Somewhere down the pipeline, if we’re buying all these mortgage-backed securities as part of this big quantitative easing large scale asset purchase program, you could impair mobility to the detriment of the long-term health of the economy. I lost that debate obviously, because we kept going with QE and MBS. And then in the second iteration of it, after the pandemic hit, of course, the Fed ended up buying a third of the mortgage-backed securities market and now everything’s come home to roost that we were concerned about. In data back to 1948, we have never seen mobility be this impaired.
Nobody wants to get rid of a two and a half percent 30-year fixed mortgage, and that is the end result of the Fed buying a third of the market, was they artificially repressed mortgage rates. These are the kinds of experiences that I had at the Federal Reserve, which were just fascinating and we’re seeing play out today. When Jerome Powell was first on the board, I was very of the same mind that he was, that it would be very difficult to extricate from blowing up the balance sheet when the time came and that you could cause serious problems and oh, I don’t know, the entire credit market.
These things are actually coming to fruition. It was a fascinating almost decade that I spent at the Fed.
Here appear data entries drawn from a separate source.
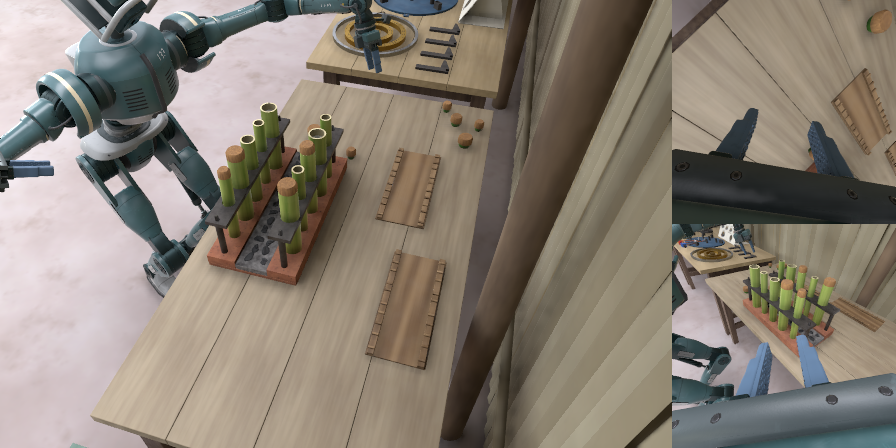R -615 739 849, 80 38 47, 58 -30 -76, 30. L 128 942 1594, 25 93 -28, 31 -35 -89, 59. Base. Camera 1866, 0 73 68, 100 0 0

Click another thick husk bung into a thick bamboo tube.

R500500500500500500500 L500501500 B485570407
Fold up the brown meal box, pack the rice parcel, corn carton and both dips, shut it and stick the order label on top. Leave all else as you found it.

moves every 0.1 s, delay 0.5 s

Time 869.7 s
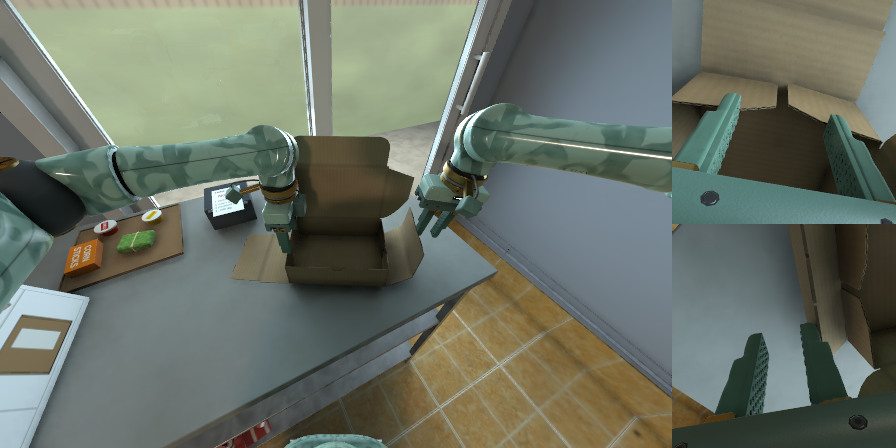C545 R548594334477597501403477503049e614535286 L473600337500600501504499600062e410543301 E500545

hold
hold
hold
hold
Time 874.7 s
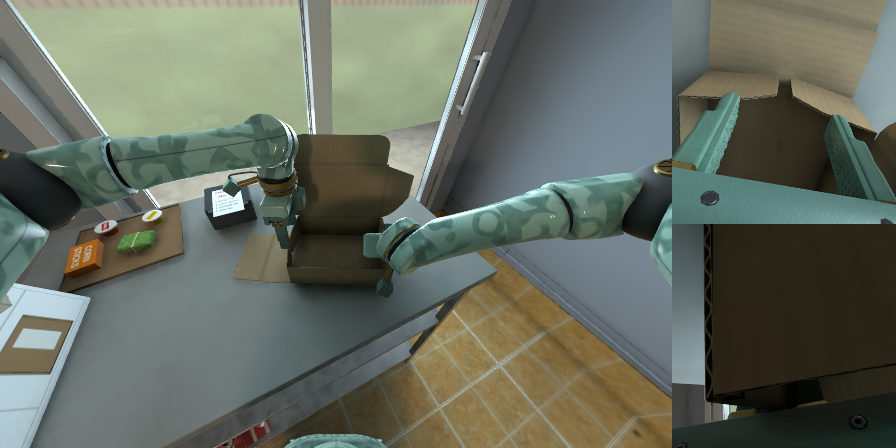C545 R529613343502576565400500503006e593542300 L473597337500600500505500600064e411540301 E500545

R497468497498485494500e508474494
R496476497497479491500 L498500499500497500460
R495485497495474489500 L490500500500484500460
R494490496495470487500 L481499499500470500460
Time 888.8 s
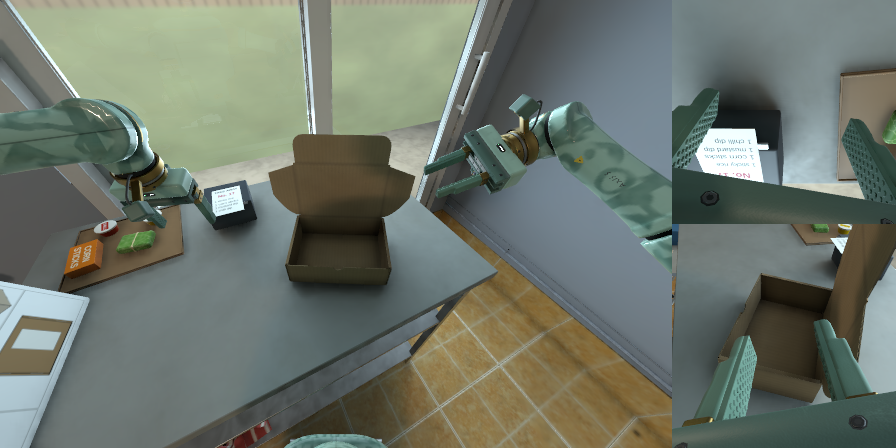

It’s even more fascinating to watch the debates get settled in the marketplace, which is what’s happening now.
Kathy:
Fascinating is such a good description. I love the title of your book Fed Up. I’ve been a critic of the Fed for a long time, but never an insider like you, and it’s just so fascinating to hear what you have to say. What are your thoughts about having this central banking system? I mean, I know this is a big broad question, but this group of unelected officials having such an influence on our lives.
Danielle:
For the record, I am not the creature from Jekyll Island.
Kathy:
I did read that.
Danielle:
I think that book introduced some non-truths into the thinking about the Federal Reserve. I was actually just filming on Jekyll Island and learned a lot more about what happened at the time. We forget that it was as simple as J.P. Morgan himself saying, “I am fallible. I will die,” after the panic of 1907. We’re no longer an emerging market. We’re no longer a developing market. We’re a developed country, and it’s time for us to have a central bank. That in times of serious financial instability, there is an arbiter that can come in and stabilize the system.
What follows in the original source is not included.